On 17 Jan 1999 05:45:04 GMT, stl137@aol.com (STL137) wrote:

>Look, Tommy Boy,
>The first guy said:
><<Does anyone know how to find the volume of a 3d graph? Say you wanted to
find
>the volume of a walnut looking solid, how would you do this with the 89? I
know
>how to do this via integration and the like using pencil and paper, but I was
>looking for a shortcut via the 89.>>
>Then I said:
><<89s can do symbolic and numeric integration. Just numerically integrate Pi
>F(x)^2 from A to B. Not that hard.
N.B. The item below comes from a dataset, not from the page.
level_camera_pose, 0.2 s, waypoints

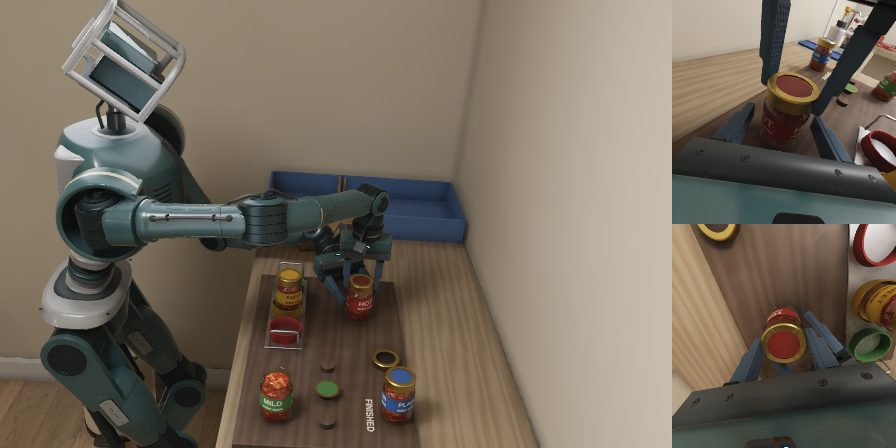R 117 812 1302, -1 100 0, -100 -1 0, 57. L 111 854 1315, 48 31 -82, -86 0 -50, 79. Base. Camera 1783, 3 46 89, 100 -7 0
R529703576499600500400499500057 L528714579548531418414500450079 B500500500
For arc length, numerically integrate
>sqrt(1+F ' (x)) from A to B.>>
>That was a coherent reply that told him how to find the volume of a 3D solid.
>Duuuh.

Really?
Can you explain how "PiF(x)^2" IS a 3d solid?
Will integrating this, well, it's not even a function, work for any 3d
solid?  From your post, it appears that you claim that integrating
that whatevet it is, is how you find the volume under a surface.  Can
you elaborate?
And where do you say how to do it on an 89?
If you call your post, a coherent reply that told him how to find the
volume of a 3D solid, may I ask you what color the sky is in your
world?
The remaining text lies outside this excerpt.